Berner begründet seine abweichende Einschätzung der Lage durch Beobachtungen, die er selbst in der Uniklinik Dresden gemacht habe und anhand eines Registers, das von seinem Institut geführt werde. "Darin registrieren wir jede Hospitalisierung von Kindern in Deutschland. Seit Beginn der Pandemie kommen wir da auf 1.800 Fälle."

Der Deutsche Lehrerverband hatte kürzlich hochgerechnet, dass im Falle einer Schulöffnung, wie sie in Sachsen und den meisten anderen Bundesländern jetzt durchgeführt werde, bis zu 200.000 Kinder im Herbst und Winter in Krankenhäusern infolge einer Ansteckung behandelt werden müssten. "Solche Zahlen in Umlauf zu bringen, halte ich anhand der gewonnenen Daten im bisherigen Pandemieverlauf für fahrlässig", so Berner.

Beim Sächsischen Lehrerverband (SLV) teilt man die Einschätzung des Bundesverbandes ebenfalls nicht.

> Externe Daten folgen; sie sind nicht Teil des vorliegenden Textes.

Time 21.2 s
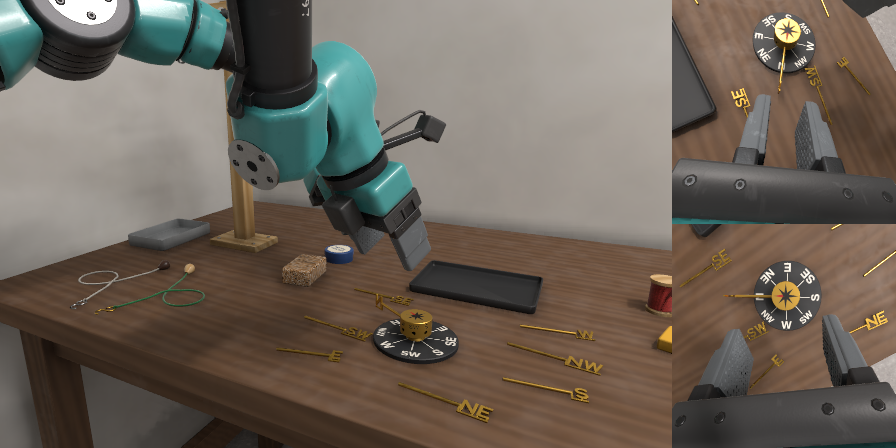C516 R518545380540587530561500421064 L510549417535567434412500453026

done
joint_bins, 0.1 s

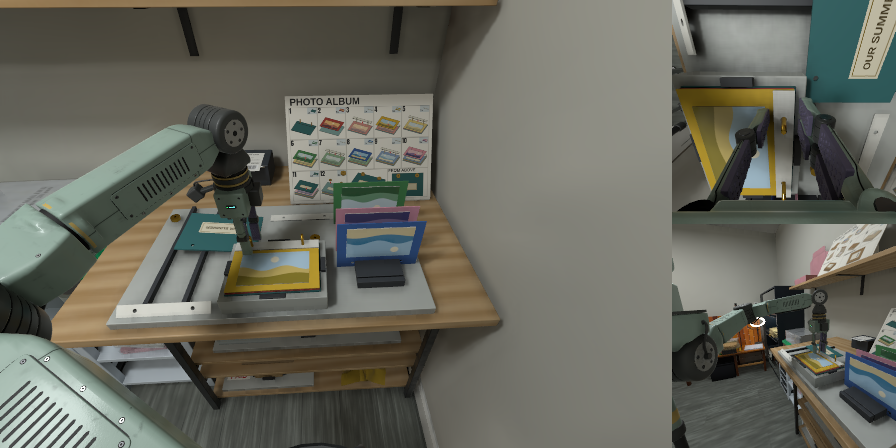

Michael Jung, stellvertretender Vorsitzender des SLV und Oberschullehrer aus Freiberg, bezeichnet die Verwendung des Begriffs Durchseuchung indes als "Panikmache". Das Aufrechthalten von Schutzmaßnahmen in den ersten Wochen nach Schuljahresbeginn sei jedoch sinnvoll. "Auch sollte es geimpften Jugendlichen möglich gemacht werden, sich freiwillig zu testen", so Jung weiter.

Berner stimmt dem zu, hält Schnelltests jedoch nur bedingt für sinnvoll und geeignet für Kinder oberhalb des Grundschulalters. Schließlich sieht der Mediziner, genauso wie in der Wissenschaft Konsens, den Weg aus der Pandemie in den Impfungen. Und das auch für Kinder gemäß der aktuellen Zulassung und Empfehlung ab 12 Jahre. "Man kann sich das rechnerisch herleiten. Das Auftreten möglicher Nebenwirkungen bei einer Impfung sind um ein Vielfaches geringer als schwere Infektionsverläufe oder Long-Covid-Symptome."

Außerdem berichtet Reinhard Berner ausführlich über den aktuellen Stand der Antikörper-Studie der Dresdner Uniklinik, die seit Frühjahr 2020 an ausgewählten sächsischen Schulen läuft. Es wird über die Wirksamkeit von Einzel- statt Gruppenquarantäne in Schulen und Kitas diskutiert und das sächsische Maßnahmenpaket mit verschärfter Test- sowie Maskenpflicht in den ersten beiden Schulwochen diskutiert.

Das Podcast-Gespräch wurde über einen Videoanruf aufgezeichnet. Alle am Gespräch beteiligten Personen saßen ausreichend weit voneinander getrennt an verschiedenen Orten.